Method Twenty-three participants (18 with AT, 10 female) were recruited and independently examined by two clinicians of varied experience. Measures of Achilles thickness, neovascularity, plantaris position and size, intratendinous tears (ITT) presence, fascia crura tear (FCT) presence, calcification, insertional elements and ultrasound provocation tests were recorded. Inter-rater and intra-rater reliability was assessed using Intraclass correlation coefficients (ICC), Standard error measurements (SEM) and minimal detectable changes (MDC) along with percentage agreements.

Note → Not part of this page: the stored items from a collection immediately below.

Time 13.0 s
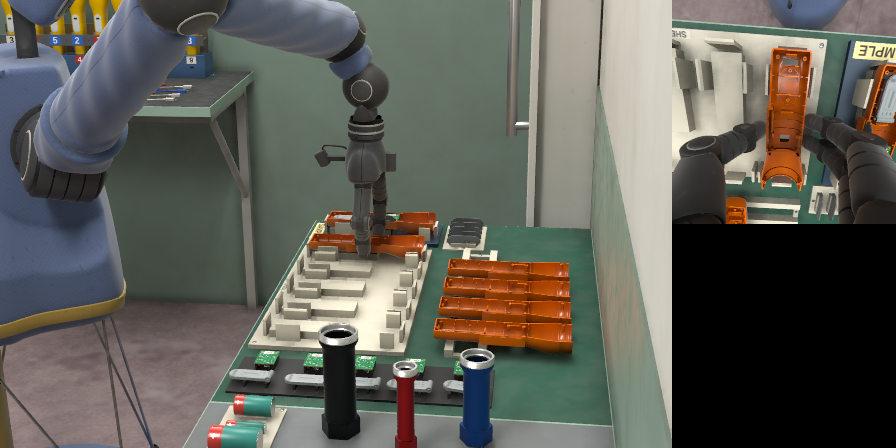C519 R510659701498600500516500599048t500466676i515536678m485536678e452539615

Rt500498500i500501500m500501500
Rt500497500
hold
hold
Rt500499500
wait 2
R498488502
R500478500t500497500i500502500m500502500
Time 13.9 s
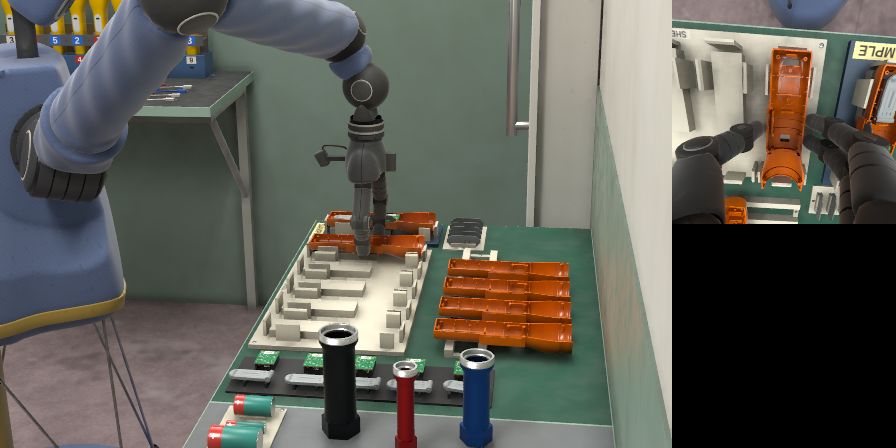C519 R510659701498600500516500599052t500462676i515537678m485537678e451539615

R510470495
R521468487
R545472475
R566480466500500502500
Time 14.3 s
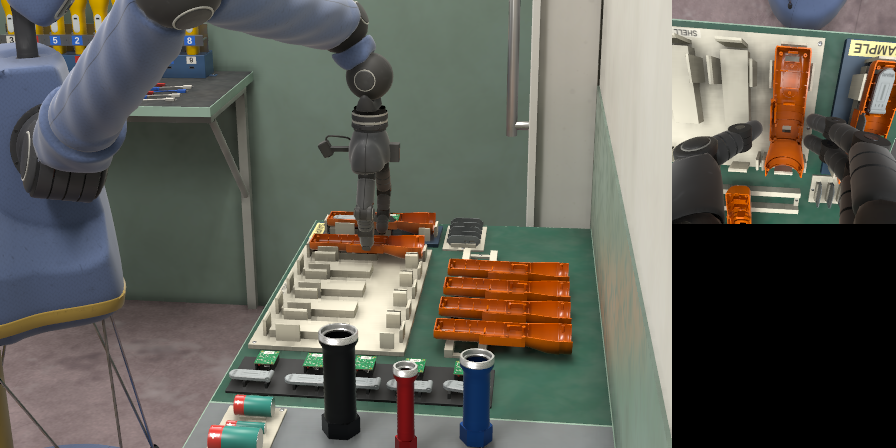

Results Excellent levels of inter- and intra-rater reliability were found for thickness (Intra-rater ICC 0.88–0.99, SEM 0.15–0.37, Inter-rater ICC 0.87–0.98 SEM 0.22–0.60), neovascularity (Intra-rater ICC 0.96–0.96, SEM 0.28–0.40, Inter-rater ICC 0.91–0.94 SEM 0.49–0.50) and 100% agreement on insertional findings, ITT, FCT and US provocation tests. 67%–91% agreement was found on presence, position and size of plantaris.
Conclusions The new protocol demonstrates excellent inter- and intra-rater reliability thus minimising operator dependence and is suitable for objective assessment. Further development of methods to identify the presence, position and size of the plantaris tendon is recommended.